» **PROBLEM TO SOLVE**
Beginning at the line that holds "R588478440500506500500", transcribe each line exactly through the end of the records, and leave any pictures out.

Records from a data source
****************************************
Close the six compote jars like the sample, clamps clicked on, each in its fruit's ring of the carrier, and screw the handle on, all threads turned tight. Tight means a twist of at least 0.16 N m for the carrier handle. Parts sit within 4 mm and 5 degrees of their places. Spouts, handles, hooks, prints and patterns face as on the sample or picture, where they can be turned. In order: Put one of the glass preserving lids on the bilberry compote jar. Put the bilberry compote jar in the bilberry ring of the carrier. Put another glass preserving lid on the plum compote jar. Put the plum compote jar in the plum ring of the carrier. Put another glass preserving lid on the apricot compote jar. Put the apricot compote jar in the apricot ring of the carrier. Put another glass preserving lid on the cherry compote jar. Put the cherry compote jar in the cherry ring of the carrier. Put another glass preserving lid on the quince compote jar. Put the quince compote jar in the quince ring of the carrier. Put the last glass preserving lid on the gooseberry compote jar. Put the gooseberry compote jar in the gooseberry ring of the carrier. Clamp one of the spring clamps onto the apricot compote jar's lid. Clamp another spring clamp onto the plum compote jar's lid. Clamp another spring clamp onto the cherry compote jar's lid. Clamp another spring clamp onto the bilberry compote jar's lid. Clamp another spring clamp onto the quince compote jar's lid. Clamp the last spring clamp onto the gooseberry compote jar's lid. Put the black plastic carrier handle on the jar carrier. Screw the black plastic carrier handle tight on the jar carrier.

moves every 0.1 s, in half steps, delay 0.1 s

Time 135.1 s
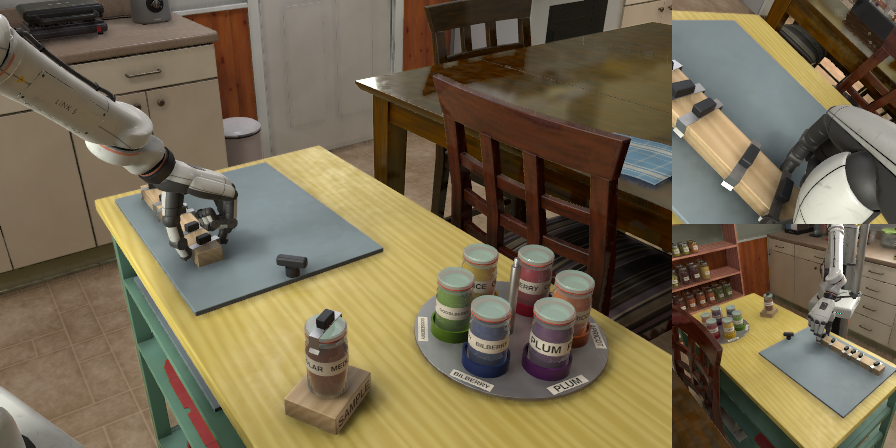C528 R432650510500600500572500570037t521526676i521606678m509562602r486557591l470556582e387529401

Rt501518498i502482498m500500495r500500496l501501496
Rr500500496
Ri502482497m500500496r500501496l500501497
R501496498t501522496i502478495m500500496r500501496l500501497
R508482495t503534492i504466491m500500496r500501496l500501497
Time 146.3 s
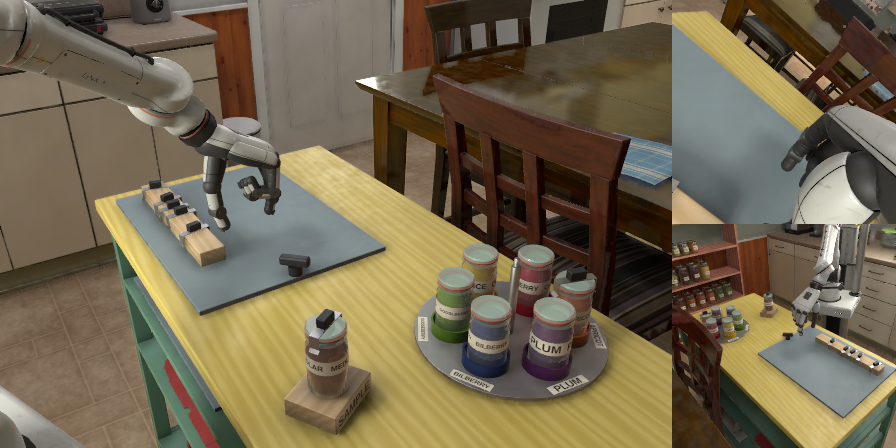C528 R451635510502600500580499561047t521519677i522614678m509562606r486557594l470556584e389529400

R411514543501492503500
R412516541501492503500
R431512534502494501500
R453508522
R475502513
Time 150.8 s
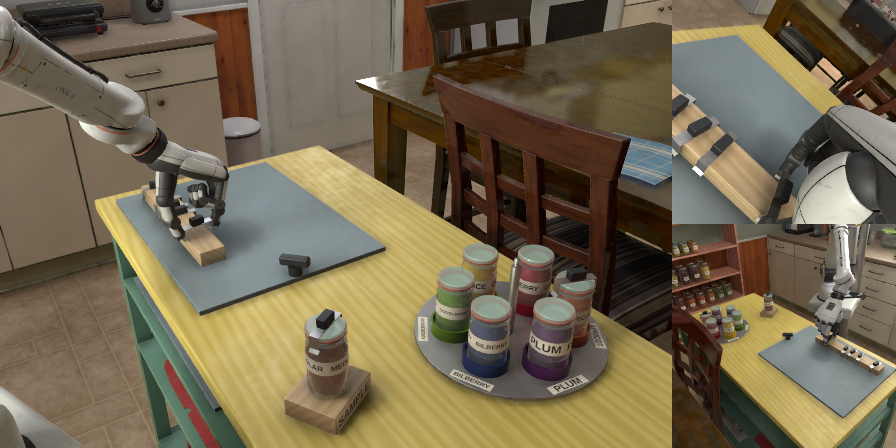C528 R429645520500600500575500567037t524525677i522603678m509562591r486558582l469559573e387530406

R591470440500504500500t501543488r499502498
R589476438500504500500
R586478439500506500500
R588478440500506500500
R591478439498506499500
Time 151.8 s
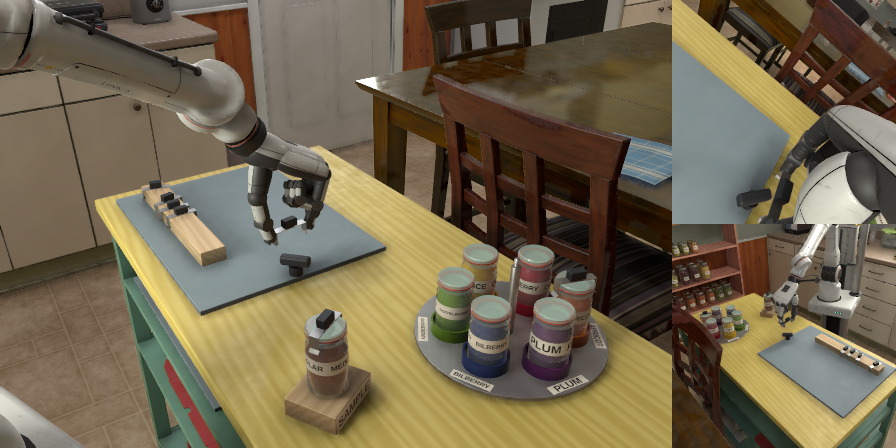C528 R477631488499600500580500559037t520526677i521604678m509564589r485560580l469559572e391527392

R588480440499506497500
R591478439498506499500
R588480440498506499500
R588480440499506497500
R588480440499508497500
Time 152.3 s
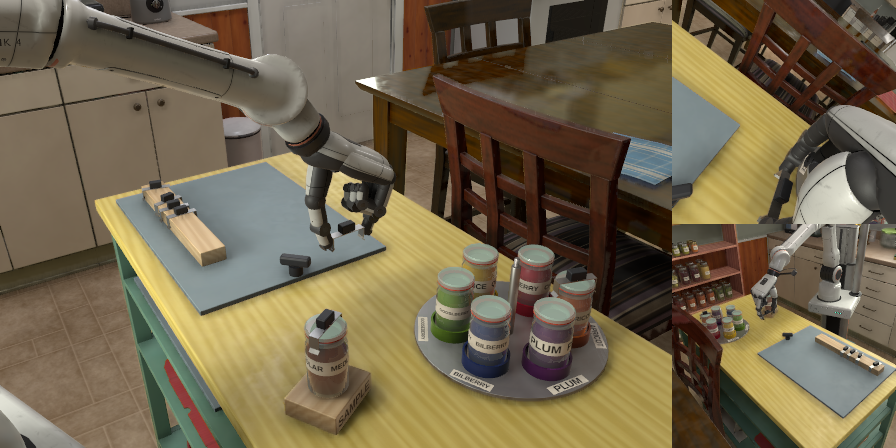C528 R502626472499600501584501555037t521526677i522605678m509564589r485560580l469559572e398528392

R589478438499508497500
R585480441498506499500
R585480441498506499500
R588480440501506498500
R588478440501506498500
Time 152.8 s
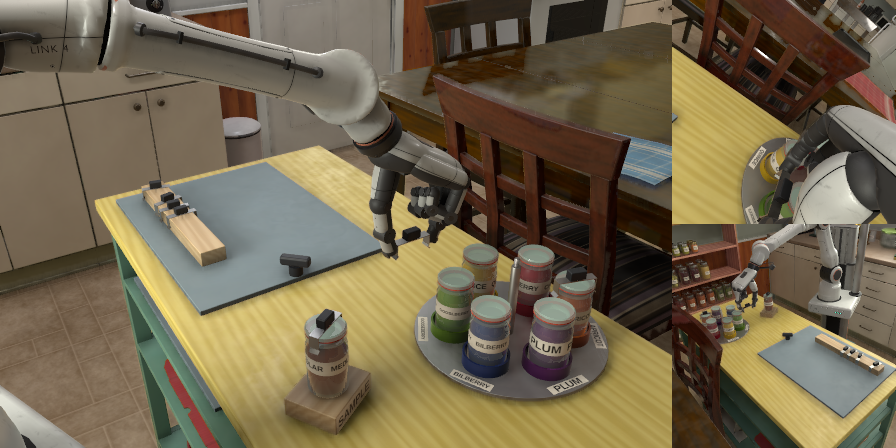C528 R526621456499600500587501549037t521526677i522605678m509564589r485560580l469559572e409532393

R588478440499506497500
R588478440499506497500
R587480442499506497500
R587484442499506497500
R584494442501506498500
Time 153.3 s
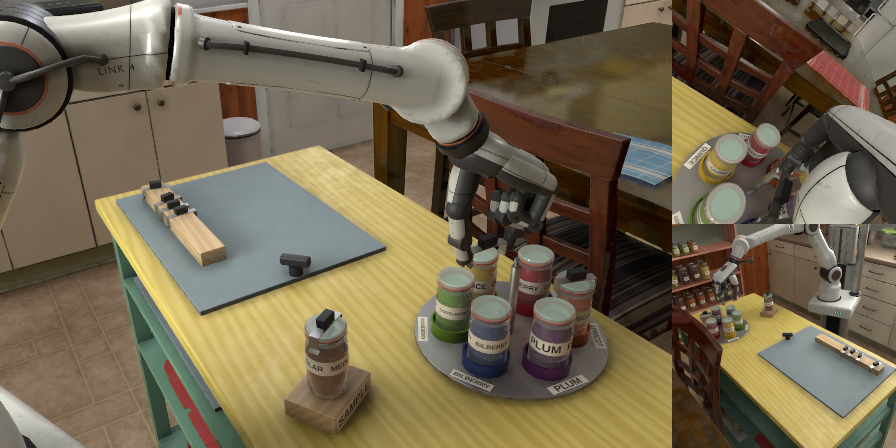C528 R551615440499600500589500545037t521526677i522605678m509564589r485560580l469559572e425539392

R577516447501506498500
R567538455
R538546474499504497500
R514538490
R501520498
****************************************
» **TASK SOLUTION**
R588478440500506500500
R591478439498506499500
Time 151.8 s
C528 R477631488499600500580500559037t520526677i521604678m509564589r485560580l469559572e391527392

R588480440499506497500
R591478439498506499500
R588480440498506499500
R588480440499506497500
R588480440499508497500
Time 152.3 s
C528 R502626472499600501584501555037t521526677i522605678m509564589r485560580l469559572e398528392

R589478438499508497500
R585480441498506499500
R585480441498506499500
R588480440501506498500
R588478440501506498500
Time 152.8 s
C528 R526621456499600500587501549037t521526677i522605678m509564589r485560580l469559572e409532393

R588478440499506497500
R588478440499506497500
R587480442499506497500
R587484442499506497500
R584494442501506498500
Time 153.3 s
C528 R551615440499600500589500545037t521526677i522605678m509564589r485560580l469559572e425539392

R577516447501506498500
R567538455
R538546474499504497500
R514538490
R501520498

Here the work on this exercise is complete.